Флоренция зарыдала. Габриэль погладил ее по голове. Ребенок во чреве растопырил лягушачьи пальчики и ножки-палочки, сунул крохотный большой палец в незаконченный призрачный рот и принялся сосать.
Кейн снова приехал в Аскону, и дочь открыла ему план Габриэля.
— Я буду фрау Гольдвассер. Тогда я смогу вернуться домой.
— А что же это даст герру Гольдвассеру? Ему нужны деньги?
— Нет, нет, ему ничего не нужно, именно поэтому я ему доверяю. Он говорит, что ему нужно жить на поверхности. Понимаешь, папа, он как монах, как Дон Кихот.
— Дон Кихот был кем угодно, только не монахом.
— Не сбивай меня. Ты всегда так. Я знаю, что это звучит безумием, но мне кажется, что это возможный выход. Что, по-твоему, будет с ребенком дальше? Я не могу вечно валяться тут на шезлонгах, попивая соки.

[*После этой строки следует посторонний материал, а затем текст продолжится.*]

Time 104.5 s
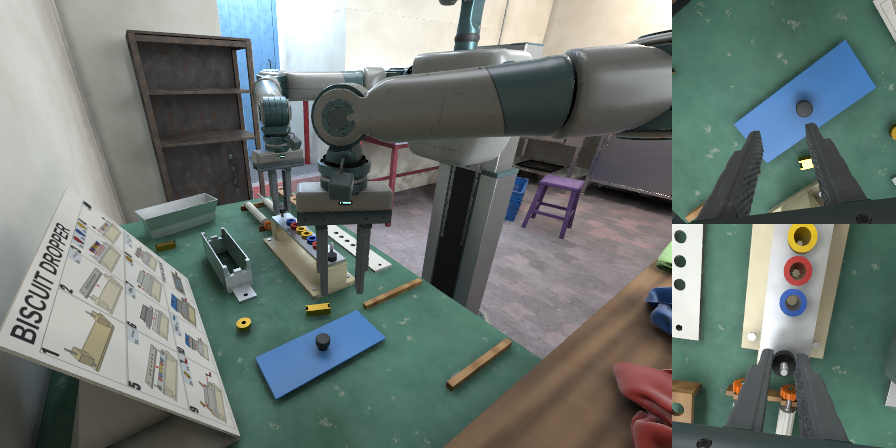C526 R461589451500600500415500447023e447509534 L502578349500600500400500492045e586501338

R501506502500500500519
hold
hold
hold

— Я думал, что ты захочешь его отдать. Флоренция, только не сердись, не сердись. Я всегда думал, что решение за тобой. Но я думал, что ты решишь именно так.
— Папа, я не смогла бы отдать ребенка, приехать домой и смотреть, как вы с Имогеной нянчите своего. Нет, не смогла бы. А теперь… теперь я могу думать о том, как жить дальше…

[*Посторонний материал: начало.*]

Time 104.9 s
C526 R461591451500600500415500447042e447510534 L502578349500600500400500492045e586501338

Проспер Кейн познакомился с Габриэлем Гольдвассером, и тот ему понравился. Да иначе и быть не могло, хотя военный был подтянут и прям, а австриец — космат и похож на медведя. Проспер гордился умением читать чужие характеры. Перед ним был честный человек, предлагавший решение мучительной проблемы. Фрау Гольдвассер и ее ребенок могли вернуться в Южный Кенсингтон, и Проспер мог о них заботиться. Он занялся организацией. Венчание не могло состояться в католической деревне; Проспер нашел швейцарскую протестантскую церковь в альпийской долине и снял комнаты в гостинице «Белая роза». Свадьбу получилось даже в какой-то степени отпраздновать. В это время у Флоренции гостила Гризельда в компании Чарльза-Карла, Зюскинда и братьев Штерн. Из всех них только Гризельда знала тайну Флоренции: остальные думали, что она лечится от нервного истощения, вызванного чрезмерно усердной учебой в Кембридже. Флоренция была в кремовом льняном костюме — жакет и юбка, — розовой шелковой блузке и льняной шляпе со строгой лентой цвета румянца. Жених был неузнаваем в старомодном фраке и сложно завязанном сером шелковом галстухе. Шафером стал Иоахим, а подружкой невесты — Гризельда. В последний момент оказалось, что нет кольца. Флоренция отдала кольцо матери Габриэлю, а тот Иоахиму, который сделал комплимент элегантности кольца. Невозмутимый пастор обвенчал их. Проспер вручил дочь Габриэлю, который снова надел ей на палец кольцо и поцеловал ее. Гризельда расплакалась. Все приятной компанией пообедали в «Белой розе». Гризельда говорила с Гольдвассером по-немецки. Его описания клиники и психиатров смешили ее, но отчасти и пугали. Что делает Флоренция? Что происходит?
Флоренция сказала, что ничего не происходит. Габриэль решил ей помочь. Теперь она респектабельная замужняя дама.
Гризельда много чего могла бы сказать в ответ, но промолчала. Флоренция расслабилась и улыбалась; а ведь она не расслаблялась и ни разу не улыбнулась с тех пор, как Дороти ее осмотрела. Гризельде хотелось бы знать, что на самом деле чувствует Габриэль Гольдвассер. Может, он тайно влюблен во Флоренцию? Он, кажется, был мягок и дружелюбен. Всегда готов помочь. Улыбчив. Вольфганг Штерн сказал, что больные часто влюбляются в своих сиделок. Но сиделки все же обычно женщины.